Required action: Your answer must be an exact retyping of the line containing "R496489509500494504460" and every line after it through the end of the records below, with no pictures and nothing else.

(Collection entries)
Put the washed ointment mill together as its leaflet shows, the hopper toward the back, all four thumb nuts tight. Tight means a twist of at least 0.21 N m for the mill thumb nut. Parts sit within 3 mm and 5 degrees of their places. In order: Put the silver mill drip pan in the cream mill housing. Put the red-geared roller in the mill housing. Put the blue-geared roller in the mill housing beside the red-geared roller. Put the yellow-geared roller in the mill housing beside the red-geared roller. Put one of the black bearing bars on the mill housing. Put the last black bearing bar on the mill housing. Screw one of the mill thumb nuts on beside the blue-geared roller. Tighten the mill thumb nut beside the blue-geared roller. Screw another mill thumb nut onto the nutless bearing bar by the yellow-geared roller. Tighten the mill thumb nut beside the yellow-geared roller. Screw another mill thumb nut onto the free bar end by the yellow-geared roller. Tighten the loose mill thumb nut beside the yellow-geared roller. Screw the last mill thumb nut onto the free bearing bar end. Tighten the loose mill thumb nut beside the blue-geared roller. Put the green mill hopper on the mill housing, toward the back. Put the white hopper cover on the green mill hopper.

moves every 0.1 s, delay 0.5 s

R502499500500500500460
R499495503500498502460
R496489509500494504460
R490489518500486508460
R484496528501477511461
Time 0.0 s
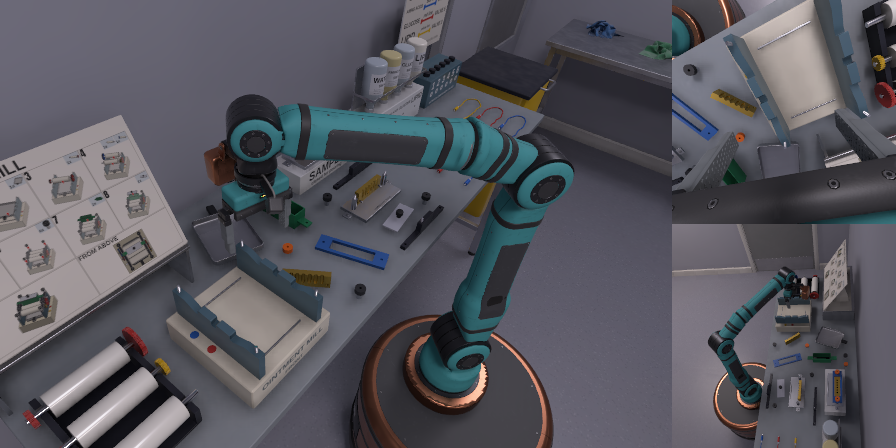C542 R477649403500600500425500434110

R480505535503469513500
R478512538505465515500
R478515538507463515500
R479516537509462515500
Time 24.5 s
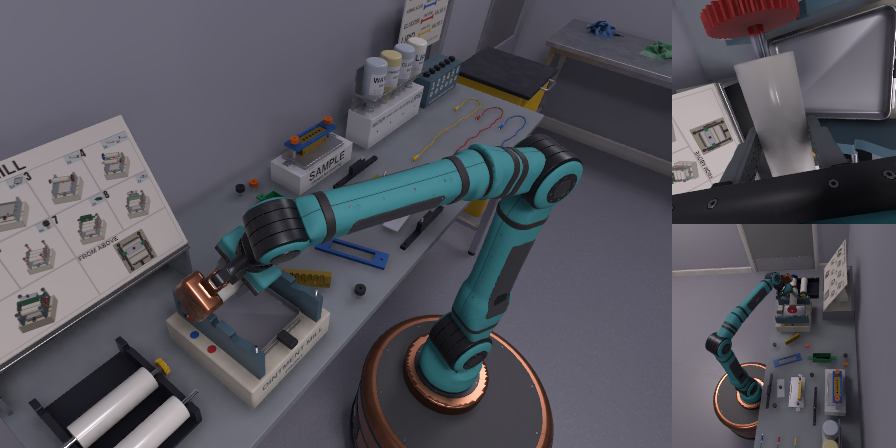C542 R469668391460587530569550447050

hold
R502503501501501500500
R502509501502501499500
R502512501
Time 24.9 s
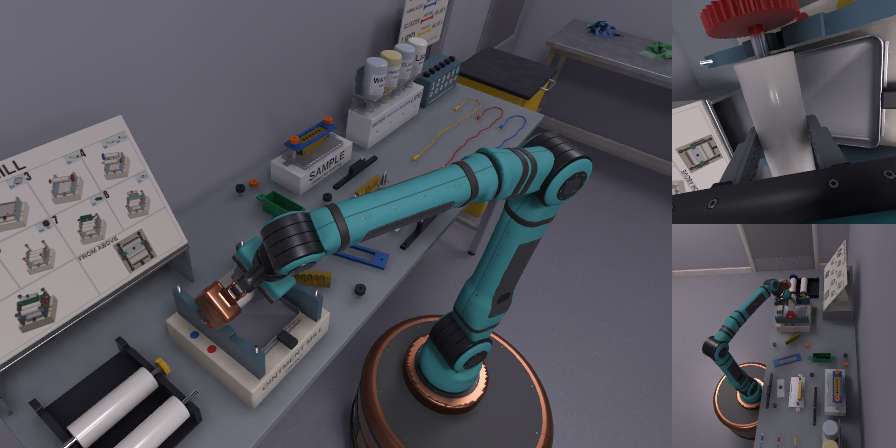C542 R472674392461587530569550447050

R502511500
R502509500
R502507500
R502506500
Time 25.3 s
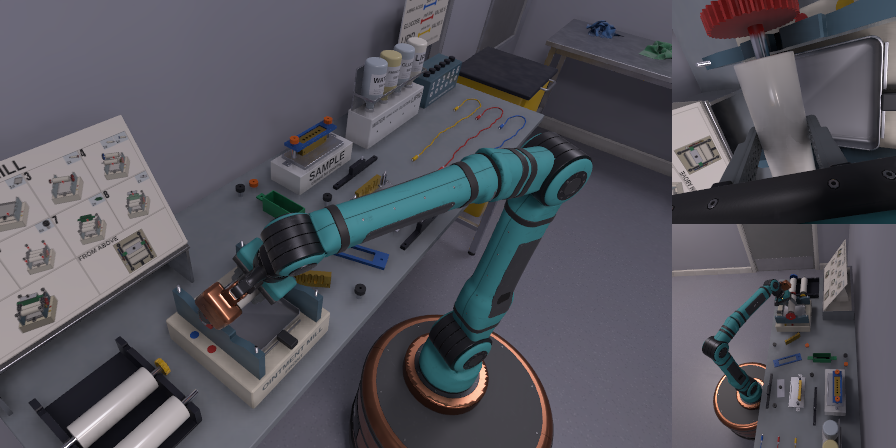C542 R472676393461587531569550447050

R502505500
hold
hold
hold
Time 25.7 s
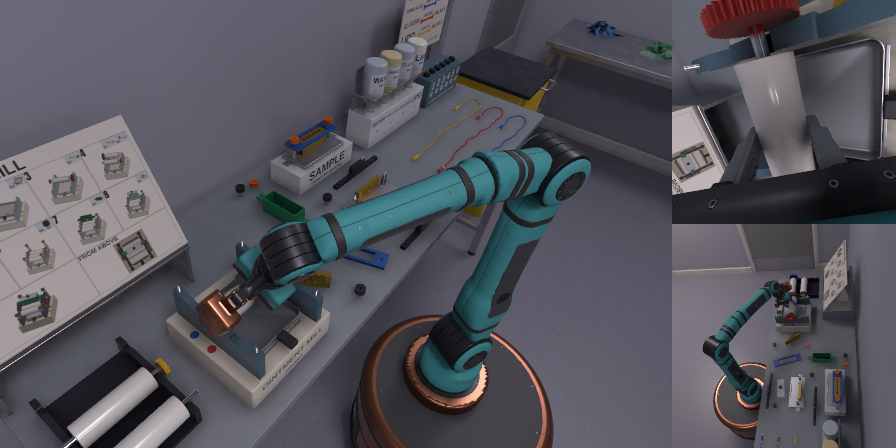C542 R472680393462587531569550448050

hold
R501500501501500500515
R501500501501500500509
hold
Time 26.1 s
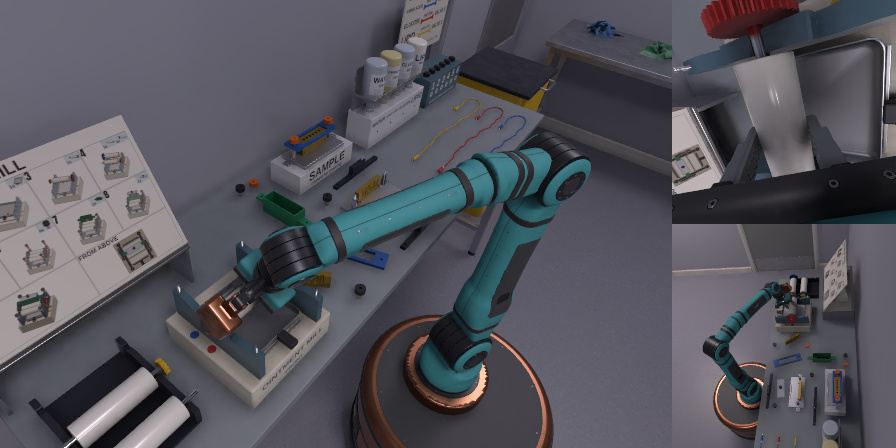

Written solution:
R496489509500494504460
R490489518500486508460
R484496528501477511461
Time 0.0 s
C542 R477649403500600500425500434110

R480505535503469513500
R478512538505465515500
R478515538507463515500
R479516537509462515500
Time 24.5 s
C542 R469668391460587530569550447050

hold
R502503501501501500500
R502509501502501499500
R502512501
Time 24.9 s
C542 R472674392461587530569550447050

R502511500
R502509500
R502507500
R502506500
Time 25.3 s
C542 R472676393461587531569550447050

R502505500
hold
hold
hold
Time 25.7 s
C542 R472680393462587531569550448050

hold
R501500501501500500515
R501500501501500500509
hold
Time 26.1 s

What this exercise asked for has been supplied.